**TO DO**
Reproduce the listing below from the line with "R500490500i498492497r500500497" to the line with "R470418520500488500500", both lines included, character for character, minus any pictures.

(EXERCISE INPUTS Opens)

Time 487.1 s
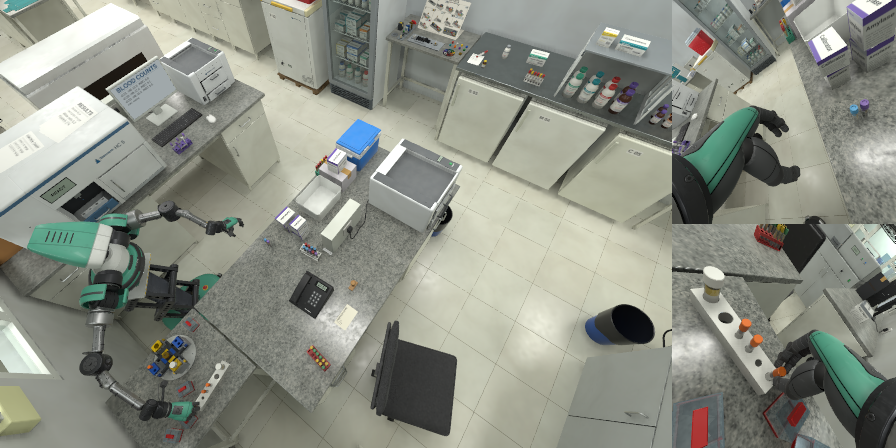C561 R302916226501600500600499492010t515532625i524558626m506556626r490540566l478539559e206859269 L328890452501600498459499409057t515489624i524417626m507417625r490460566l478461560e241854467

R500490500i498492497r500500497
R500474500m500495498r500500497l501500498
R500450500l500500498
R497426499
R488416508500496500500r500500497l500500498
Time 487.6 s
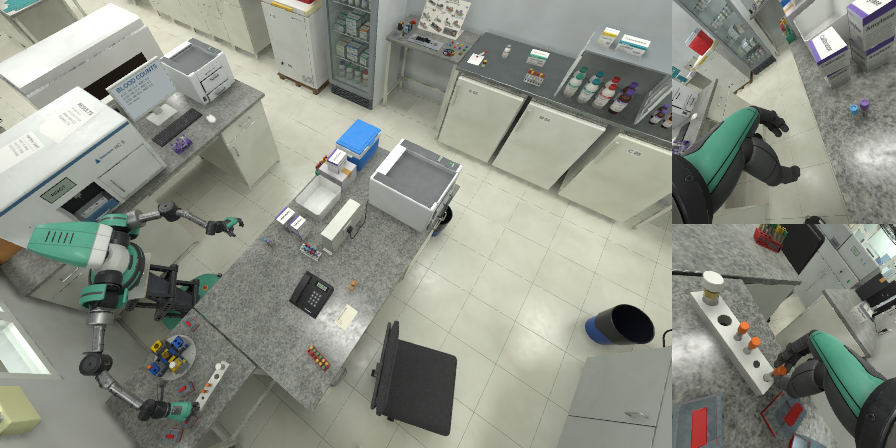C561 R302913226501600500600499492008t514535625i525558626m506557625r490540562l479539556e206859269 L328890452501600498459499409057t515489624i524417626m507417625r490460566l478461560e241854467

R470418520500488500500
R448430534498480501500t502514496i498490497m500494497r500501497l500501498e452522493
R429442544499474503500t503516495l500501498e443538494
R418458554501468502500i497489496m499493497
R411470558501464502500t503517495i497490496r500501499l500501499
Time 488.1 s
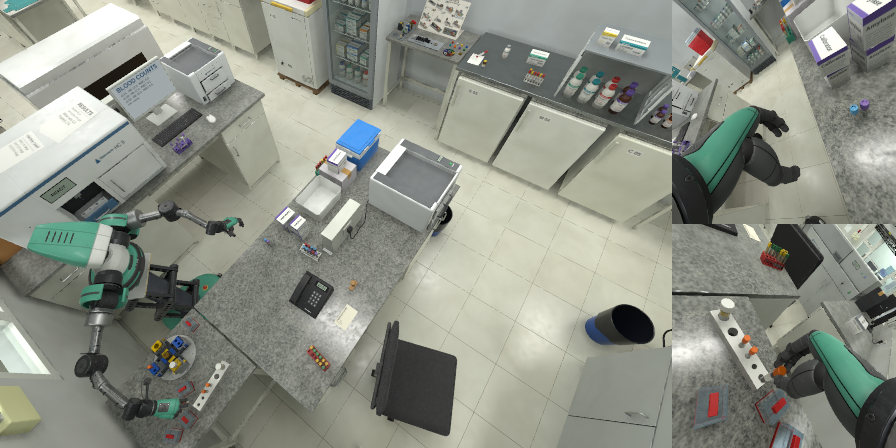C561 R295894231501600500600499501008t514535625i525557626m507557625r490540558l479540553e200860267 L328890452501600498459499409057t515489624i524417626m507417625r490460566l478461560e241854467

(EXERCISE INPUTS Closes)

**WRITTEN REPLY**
R500490500i498492497r500500497
R500474500m500495498r500500497l501500498
R500450500l500500498
R497426499
R488416508500496500500r500500497l500500498
Time 487.6 s
C561 R302913226501600500600499492008t514535625i525558626m506557625r490540562l479539556e206859269 L328890452501600498459499409057t515489624i524417626m507417625r490460566l478461560e241854467

R470418520500488500500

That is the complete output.